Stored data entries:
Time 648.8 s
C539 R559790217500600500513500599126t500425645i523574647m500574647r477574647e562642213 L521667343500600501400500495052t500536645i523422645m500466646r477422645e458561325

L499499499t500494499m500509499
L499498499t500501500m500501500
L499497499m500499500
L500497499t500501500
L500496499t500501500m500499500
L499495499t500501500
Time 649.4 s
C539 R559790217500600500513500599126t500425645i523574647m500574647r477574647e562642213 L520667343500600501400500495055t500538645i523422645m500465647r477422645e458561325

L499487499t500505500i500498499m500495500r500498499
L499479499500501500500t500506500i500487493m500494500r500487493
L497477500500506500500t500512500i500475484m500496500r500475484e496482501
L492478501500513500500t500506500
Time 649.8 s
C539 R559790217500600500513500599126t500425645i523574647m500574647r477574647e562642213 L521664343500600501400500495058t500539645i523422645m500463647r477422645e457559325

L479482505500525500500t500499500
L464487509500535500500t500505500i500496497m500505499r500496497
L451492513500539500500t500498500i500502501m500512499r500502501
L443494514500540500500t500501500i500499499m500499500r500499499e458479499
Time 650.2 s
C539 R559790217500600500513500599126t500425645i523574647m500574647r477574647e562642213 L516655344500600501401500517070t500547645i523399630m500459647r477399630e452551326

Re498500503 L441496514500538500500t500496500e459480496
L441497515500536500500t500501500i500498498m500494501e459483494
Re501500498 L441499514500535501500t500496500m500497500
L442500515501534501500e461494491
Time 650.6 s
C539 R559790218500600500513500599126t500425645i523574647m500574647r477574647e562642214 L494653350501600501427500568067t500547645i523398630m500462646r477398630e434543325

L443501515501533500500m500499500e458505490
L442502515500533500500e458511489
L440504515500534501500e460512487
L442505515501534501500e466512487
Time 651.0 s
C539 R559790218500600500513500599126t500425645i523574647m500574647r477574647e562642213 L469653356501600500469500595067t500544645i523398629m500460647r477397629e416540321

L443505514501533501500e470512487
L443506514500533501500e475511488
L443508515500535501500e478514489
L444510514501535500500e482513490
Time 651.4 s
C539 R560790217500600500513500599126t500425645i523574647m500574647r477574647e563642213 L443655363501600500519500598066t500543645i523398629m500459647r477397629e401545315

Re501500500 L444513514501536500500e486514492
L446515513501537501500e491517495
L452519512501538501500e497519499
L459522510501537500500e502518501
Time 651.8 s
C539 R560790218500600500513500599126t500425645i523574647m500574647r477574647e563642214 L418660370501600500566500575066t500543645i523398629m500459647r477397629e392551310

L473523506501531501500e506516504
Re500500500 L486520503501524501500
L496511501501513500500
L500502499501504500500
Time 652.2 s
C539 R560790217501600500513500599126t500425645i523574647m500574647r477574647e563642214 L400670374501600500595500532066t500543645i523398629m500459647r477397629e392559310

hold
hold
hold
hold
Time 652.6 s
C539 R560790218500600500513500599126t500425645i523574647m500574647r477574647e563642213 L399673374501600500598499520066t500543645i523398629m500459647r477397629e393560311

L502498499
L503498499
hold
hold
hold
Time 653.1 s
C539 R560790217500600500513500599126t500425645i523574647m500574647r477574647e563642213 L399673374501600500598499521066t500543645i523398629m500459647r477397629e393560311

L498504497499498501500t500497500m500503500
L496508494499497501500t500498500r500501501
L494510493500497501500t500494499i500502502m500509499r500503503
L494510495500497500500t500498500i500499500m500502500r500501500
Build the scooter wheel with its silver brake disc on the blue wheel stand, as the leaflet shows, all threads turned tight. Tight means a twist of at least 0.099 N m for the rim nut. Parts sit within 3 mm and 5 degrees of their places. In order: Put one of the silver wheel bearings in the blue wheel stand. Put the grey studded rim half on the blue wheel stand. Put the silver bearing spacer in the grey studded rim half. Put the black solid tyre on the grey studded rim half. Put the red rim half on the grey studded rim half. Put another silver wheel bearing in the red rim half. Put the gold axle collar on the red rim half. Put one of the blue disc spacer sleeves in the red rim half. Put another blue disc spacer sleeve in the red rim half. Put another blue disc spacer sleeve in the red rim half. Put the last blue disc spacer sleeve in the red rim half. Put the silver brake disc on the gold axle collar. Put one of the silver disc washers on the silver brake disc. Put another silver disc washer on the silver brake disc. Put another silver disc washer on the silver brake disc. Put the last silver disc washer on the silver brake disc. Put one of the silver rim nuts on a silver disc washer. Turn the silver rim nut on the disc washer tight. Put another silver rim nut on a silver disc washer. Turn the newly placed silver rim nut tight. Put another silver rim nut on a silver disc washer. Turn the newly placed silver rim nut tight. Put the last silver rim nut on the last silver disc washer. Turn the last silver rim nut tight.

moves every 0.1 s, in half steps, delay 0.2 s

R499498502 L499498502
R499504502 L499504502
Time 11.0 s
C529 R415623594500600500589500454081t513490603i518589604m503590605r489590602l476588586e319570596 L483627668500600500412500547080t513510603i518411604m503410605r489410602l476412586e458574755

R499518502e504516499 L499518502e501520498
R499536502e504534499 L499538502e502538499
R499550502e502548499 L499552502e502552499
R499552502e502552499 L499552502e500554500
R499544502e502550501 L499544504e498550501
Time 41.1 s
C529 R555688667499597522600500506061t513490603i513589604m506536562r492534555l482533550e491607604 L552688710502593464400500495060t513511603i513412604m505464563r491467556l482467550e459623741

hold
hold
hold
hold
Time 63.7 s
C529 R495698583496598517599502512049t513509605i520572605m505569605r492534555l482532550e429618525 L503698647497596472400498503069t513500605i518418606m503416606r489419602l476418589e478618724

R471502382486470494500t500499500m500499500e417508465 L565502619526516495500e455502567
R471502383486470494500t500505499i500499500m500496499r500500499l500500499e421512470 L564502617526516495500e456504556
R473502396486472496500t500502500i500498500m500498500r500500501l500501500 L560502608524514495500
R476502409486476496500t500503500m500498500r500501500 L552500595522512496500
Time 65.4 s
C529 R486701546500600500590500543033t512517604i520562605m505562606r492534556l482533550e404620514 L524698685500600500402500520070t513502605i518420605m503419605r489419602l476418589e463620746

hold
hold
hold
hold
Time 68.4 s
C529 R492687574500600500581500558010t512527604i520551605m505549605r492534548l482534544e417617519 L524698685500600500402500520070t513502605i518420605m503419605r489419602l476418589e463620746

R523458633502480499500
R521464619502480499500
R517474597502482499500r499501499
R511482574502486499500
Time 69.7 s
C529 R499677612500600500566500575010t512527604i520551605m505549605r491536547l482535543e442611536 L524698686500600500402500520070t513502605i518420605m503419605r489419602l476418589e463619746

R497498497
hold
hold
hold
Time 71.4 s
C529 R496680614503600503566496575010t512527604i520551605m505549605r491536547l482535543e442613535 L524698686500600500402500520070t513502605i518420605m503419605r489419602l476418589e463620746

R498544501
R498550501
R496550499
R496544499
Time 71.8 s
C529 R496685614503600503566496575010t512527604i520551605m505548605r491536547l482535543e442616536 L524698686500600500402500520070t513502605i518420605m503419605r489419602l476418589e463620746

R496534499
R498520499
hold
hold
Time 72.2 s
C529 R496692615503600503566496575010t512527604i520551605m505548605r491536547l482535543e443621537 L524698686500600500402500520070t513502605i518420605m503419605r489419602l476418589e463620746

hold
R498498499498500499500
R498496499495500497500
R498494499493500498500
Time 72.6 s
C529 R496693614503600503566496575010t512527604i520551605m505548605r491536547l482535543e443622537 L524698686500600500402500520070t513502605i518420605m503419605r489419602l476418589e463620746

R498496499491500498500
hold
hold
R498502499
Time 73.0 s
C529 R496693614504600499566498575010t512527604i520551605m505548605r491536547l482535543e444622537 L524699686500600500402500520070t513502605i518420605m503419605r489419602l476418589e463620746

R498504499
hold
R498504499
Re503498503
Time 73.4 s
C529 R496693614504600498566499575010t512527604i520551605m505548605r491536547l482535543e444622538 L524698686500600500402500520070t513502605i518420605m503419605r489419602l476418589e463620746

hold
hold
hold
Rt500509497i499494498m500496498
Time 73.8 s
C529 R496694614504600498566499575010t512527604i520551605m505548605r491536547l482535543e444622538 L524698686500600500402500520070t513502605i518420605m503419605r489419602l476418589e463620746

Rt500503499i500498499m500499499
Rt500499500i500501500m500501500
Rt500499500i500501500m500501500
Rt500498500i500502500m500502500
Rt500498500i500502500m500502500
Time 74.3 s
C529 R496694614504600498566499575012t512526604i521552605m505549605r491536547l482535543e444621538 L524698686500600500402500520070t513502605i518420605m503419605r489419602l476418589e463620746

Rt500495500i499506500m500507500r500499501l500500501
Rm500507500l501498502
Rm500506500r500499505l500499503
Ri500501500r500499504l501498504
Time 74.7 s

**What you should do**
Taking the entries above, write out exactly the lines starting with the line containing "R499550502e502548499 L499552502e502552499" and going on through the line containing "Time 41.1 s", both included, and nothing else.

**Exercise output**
R499550502e502548499 L499552502e502552499
R499552502e502552499 L499552502e500554500
R499544502e502550501 L499544504e498550501
Time 41.1 s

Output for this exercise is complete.